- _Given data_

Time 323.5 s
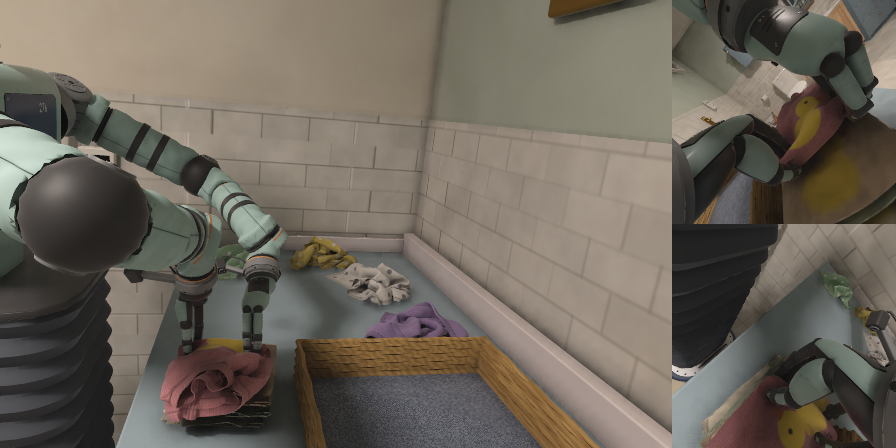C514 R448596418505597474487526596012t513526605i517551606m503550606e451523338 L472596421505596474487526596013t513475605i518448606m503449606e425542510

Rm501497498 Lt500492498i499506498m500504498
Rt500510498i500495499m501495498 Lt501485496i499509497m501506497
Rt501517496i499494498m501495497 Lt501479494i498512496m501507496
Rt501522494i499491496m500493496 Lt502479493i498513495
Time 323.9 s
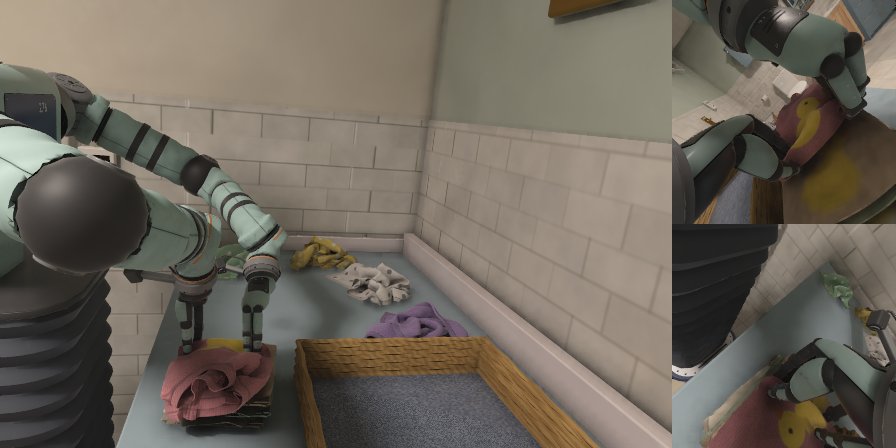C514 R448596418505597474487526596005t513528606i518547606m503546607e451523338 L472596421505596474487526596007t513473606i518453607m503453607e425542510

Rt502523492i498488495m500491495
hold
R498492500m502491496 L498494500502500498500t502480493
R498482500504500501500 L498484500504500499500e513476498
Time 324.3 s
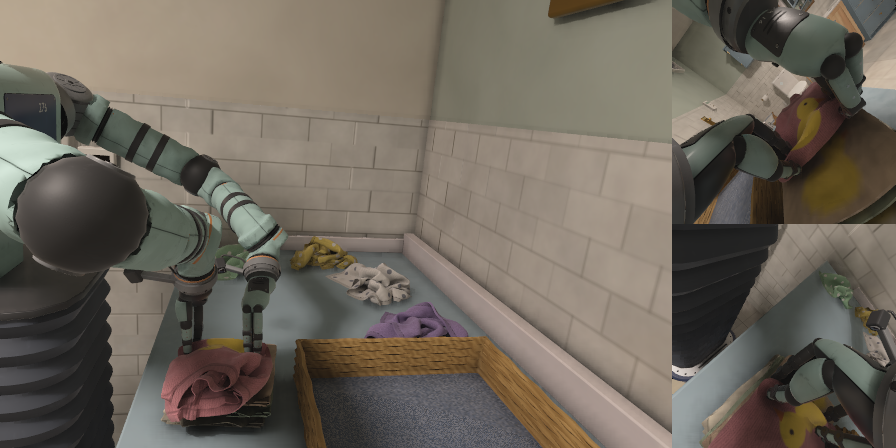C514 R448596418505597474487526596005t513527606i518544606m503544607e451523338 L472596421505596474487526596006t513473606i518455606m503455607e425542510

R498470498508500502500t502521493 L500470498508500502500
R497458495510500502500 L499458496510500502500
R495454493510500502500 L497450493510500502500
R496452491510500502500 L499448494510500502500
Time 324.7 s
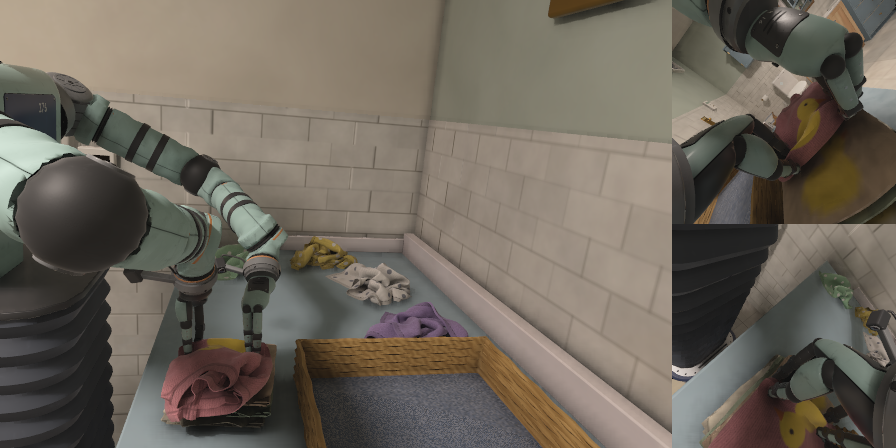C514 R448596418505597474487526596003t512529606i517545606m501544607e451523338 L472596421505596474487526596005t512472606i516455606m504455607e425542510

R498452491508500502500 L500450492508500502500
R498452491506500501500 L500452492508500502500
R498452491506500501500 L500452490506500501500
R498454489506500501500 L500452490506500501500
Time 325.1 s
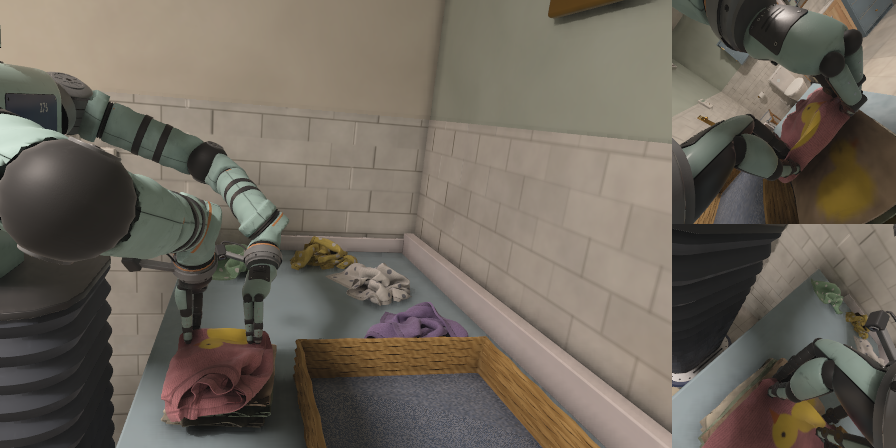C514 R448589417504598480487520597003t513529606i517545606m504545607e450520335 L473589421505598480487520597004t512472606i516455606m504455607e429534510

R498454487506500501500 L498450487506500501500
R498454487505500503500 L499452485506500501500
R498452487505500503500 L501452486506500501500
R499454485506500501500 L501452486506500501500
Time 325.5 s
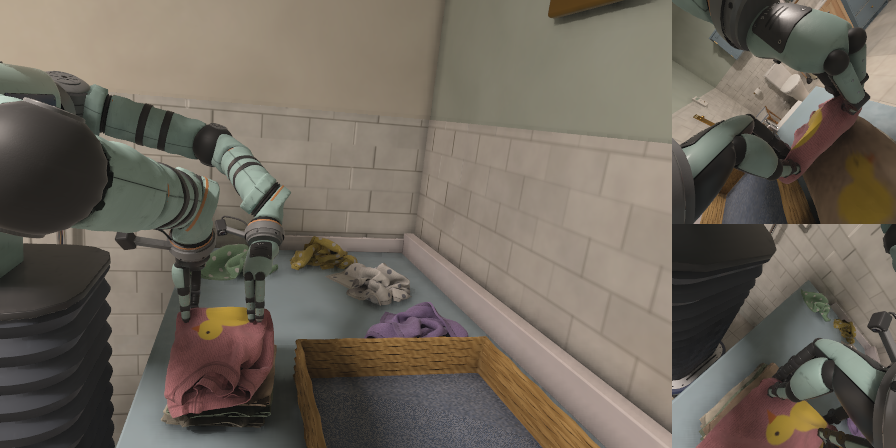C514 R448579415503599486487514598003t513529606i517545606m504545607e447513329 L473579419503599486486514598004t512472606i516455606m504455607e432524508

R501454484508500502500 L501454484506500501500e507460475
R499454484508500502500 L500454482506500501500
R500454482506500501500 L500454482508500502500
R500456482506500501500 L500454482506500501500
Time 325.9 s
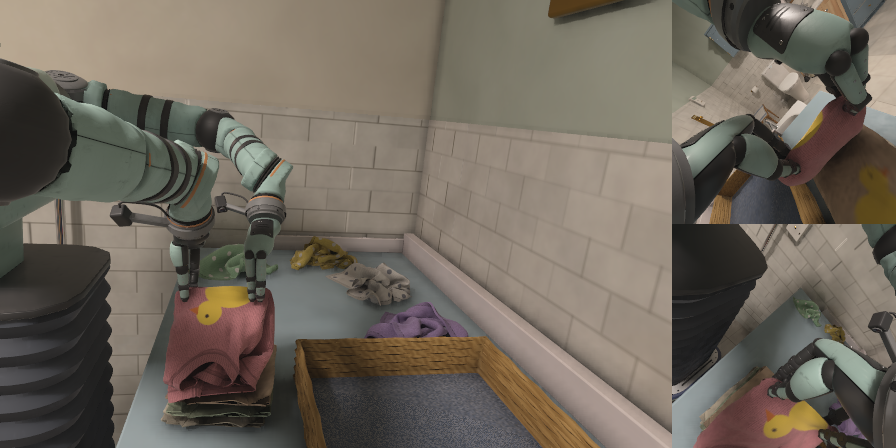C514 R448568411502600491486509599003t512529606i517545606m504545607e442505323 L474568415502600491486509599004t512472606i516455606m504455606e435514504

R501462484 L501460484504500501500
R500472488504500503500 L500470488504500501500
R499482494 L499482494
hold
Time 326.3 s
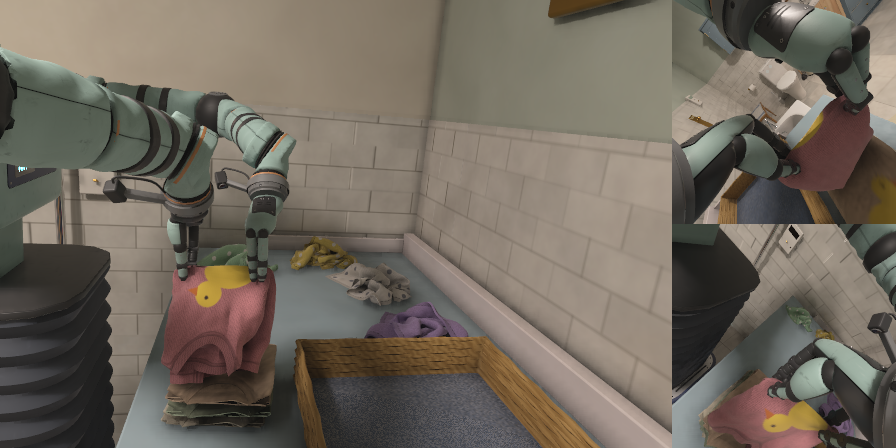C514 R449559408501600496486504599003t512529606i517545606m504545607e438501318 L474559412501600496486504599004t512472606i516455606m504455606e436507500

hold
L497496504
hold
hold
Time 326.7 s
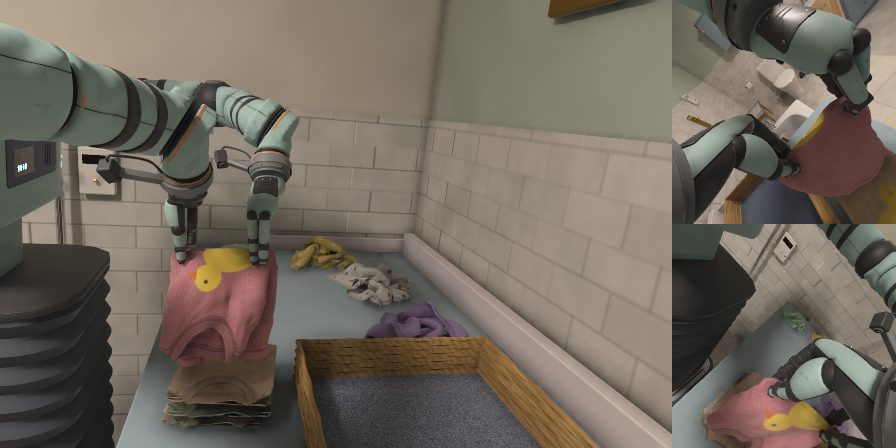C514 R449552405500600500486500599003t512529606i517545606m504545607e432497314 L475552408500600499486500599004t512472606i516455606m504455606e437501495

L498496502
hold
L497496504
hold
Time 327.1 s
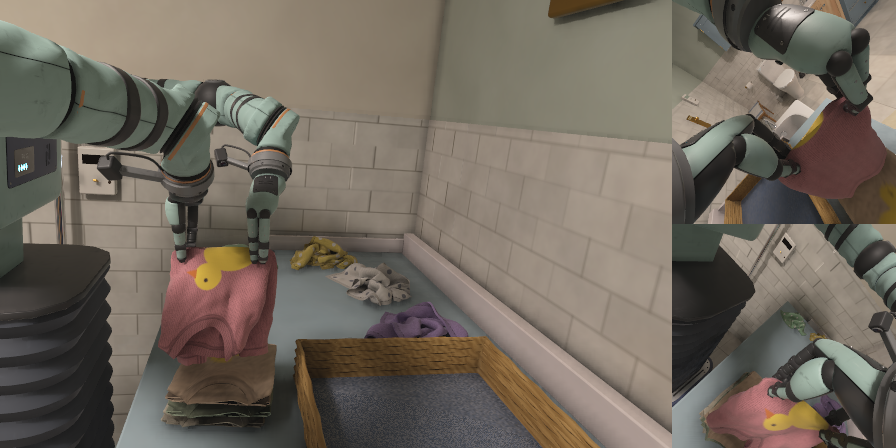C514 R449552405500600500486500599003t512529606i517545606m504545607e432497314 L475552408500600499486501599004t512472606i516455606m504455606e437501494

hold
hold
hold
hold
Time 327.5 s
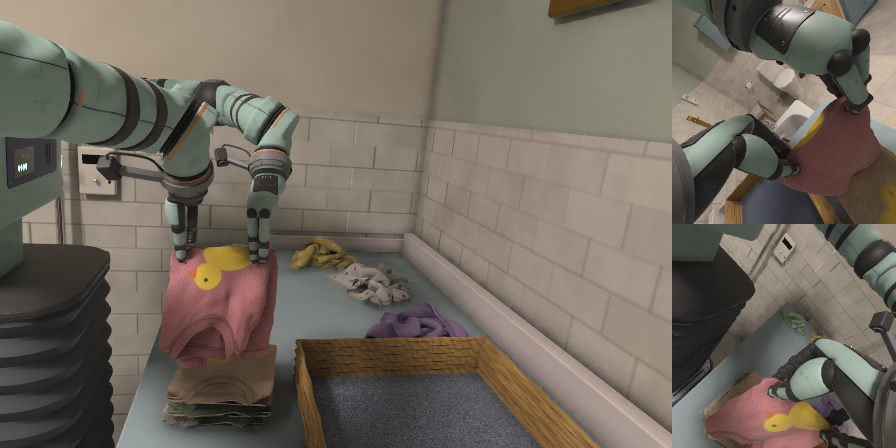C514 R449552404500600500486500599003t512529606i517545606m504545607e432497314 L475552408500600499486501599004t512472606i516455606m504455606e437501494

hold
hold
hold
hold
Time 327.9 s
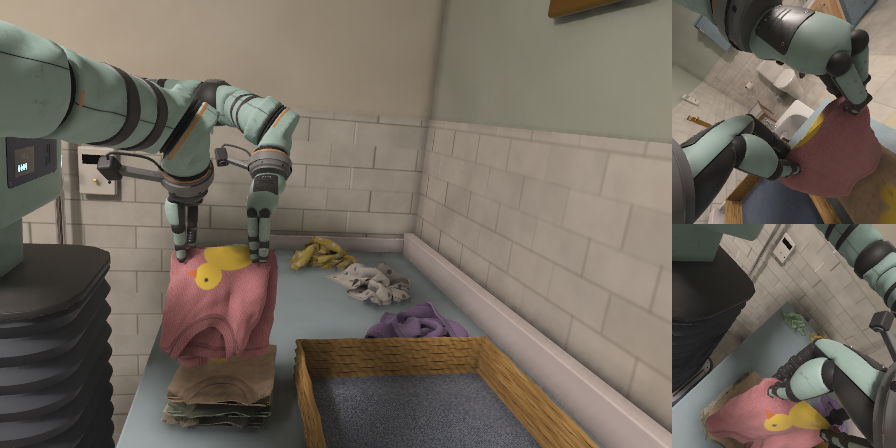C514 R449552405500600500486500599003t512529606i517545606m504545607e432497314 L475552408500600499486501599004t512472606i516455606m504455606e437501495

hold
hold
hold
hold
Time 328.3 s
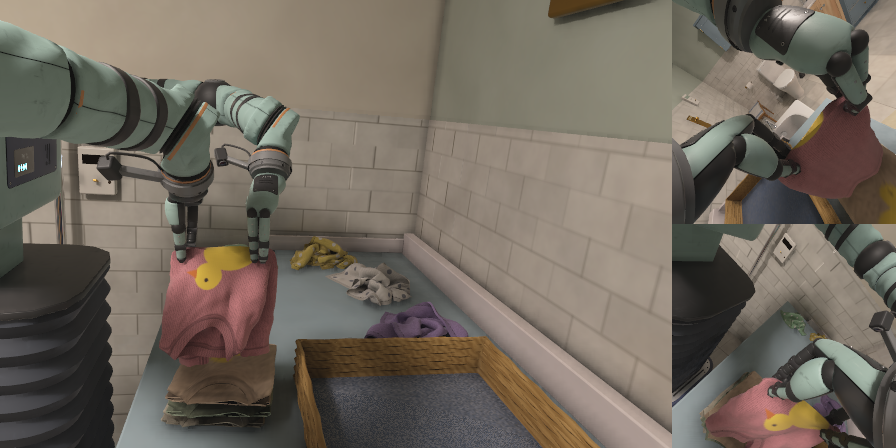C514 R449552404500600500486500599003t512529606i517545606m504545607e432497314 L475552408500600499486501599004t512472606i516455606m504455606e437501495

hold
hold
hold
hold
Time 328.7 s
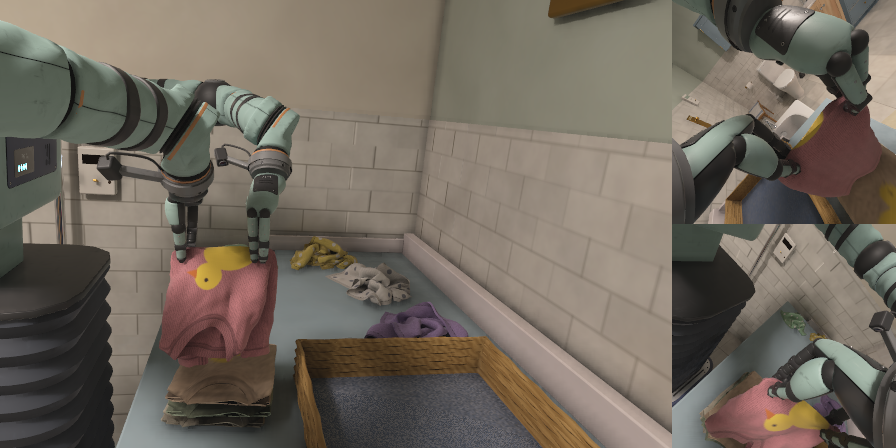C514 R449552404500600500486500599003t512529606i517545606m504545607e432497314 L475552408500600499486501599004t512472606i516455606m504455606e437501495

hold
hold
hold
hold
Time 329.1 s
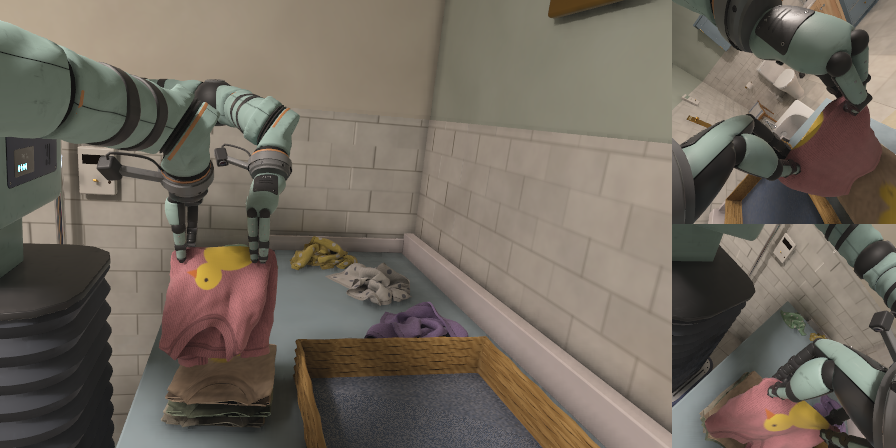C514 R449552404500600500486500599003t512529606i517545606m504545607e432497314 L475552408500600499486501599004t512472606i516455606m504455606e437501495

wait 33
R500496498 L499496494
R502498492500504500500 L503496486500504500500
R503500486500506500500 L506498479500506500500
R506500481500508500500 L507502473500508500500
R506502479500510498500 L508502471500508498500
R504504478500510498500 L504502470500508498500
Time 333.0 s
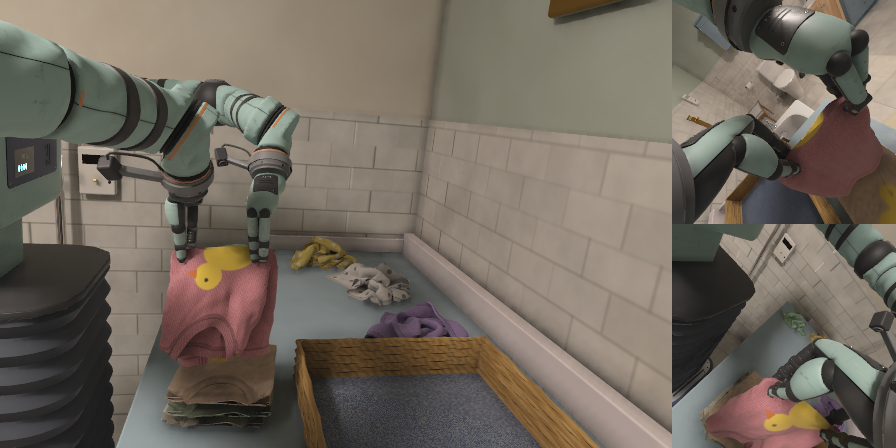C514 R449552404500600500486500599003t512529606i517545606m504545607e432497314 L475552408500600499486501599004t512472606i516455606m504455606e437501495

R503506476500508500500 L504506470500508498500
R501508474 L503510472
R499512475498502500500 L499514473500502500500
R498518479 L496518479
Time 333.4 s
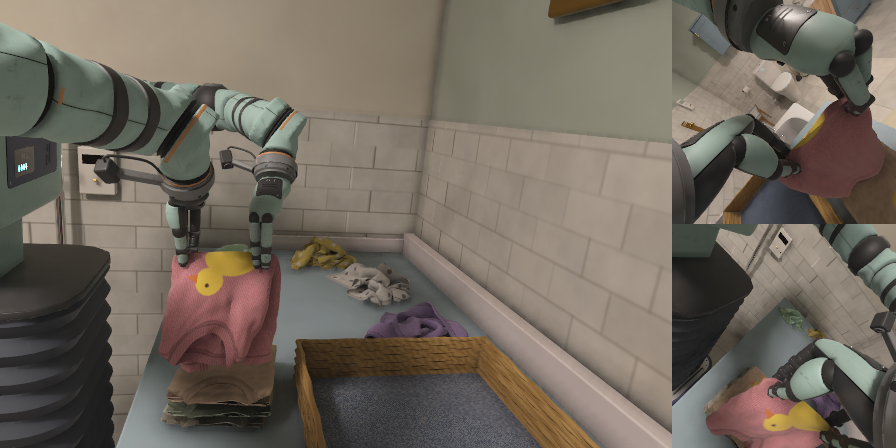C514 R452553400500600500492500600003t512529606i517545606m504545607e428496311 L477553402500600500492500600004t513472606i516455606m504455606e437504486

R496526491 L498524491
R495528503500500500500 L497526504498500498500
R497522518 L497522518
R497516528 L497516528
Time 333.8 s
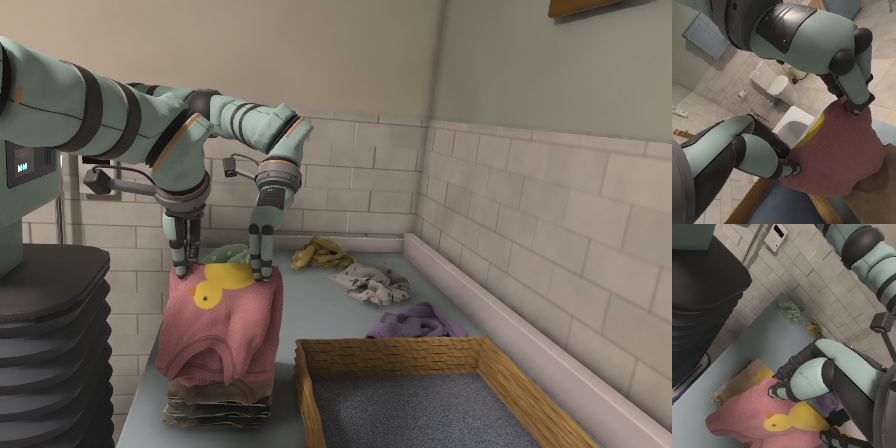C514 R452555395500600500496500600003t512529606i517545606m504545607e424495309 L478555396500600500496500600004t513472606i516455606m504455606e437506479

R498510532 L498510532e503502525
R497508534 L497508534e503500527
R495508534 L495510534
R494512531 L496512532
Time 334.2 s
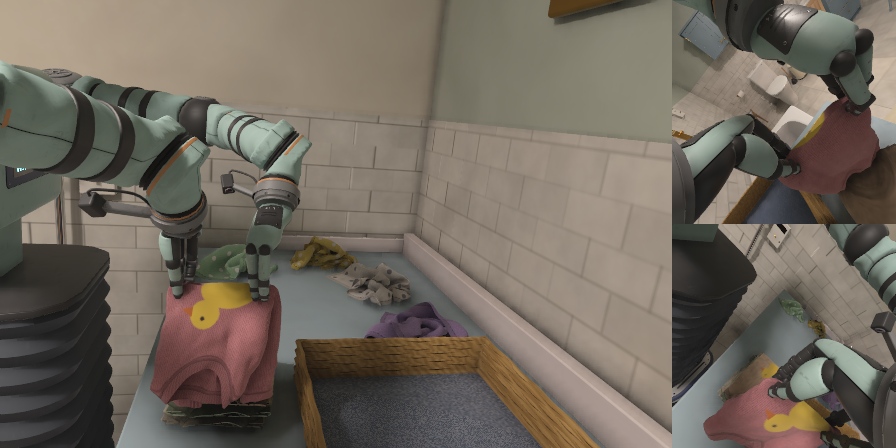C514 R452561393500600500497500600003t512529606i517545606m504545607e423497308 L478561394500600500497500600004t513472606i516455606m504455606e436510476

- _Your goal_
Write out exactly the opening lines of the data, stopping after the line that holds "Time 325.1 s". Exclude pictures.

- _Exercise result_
Time 323.5 s
C514 R448596418505597474487526596012t513526605i517551606m503550606e451523338 L472596421505596474487526596013t513475605i518448606m503449606e425542510

Rm501497498 Lt500492498i499506498m500504498
Rt500510498i500495499m501495498 Lt501485496i499509497m501506497
Rt501517496i499494498m501495497 Lt501479494i498512496m501507496
Rt501522494i499491496m500493496 Lt502479493i498513495
Time 323.9 s
C514 R448596418505597474487526596005t513528606i518547606m503546607e451523338 L472596421505596474487526596007t513473606i518453607m503453607e425542510

Rt502523492i498488495m500491495
hold
R498492500m502491496 L498494500502500498500t502480493
R498482500504500501500 L498484500504500499500e513476498
Time 324.3 s
C514 R448596418505597474487526596005t513527606i518544606m503544607e451523338 L472596421505596474487526596006t513473606i518455606m503455607e425542510

R498470498508500502500t502521493 L500470498508500502500
R497458495510500502500 L499458496510500502500
R495454493510500502500 L497450493510500502500
R496452491510500502500 L499448494510500502500
Time 324.7 s
C514 R448596418505597474487526596003t512529606i517545606m501544607e451523338 L472596421505596474487526596005t512472606i516455606m504455607e425542510

R498452491508500502500 L500450492508500502500
R498452491506500501500 L500452492508500502500
R498452491506500501500 L500452490506500501500
R498454489506500501500 L500452490506500501500
Time 325.1 s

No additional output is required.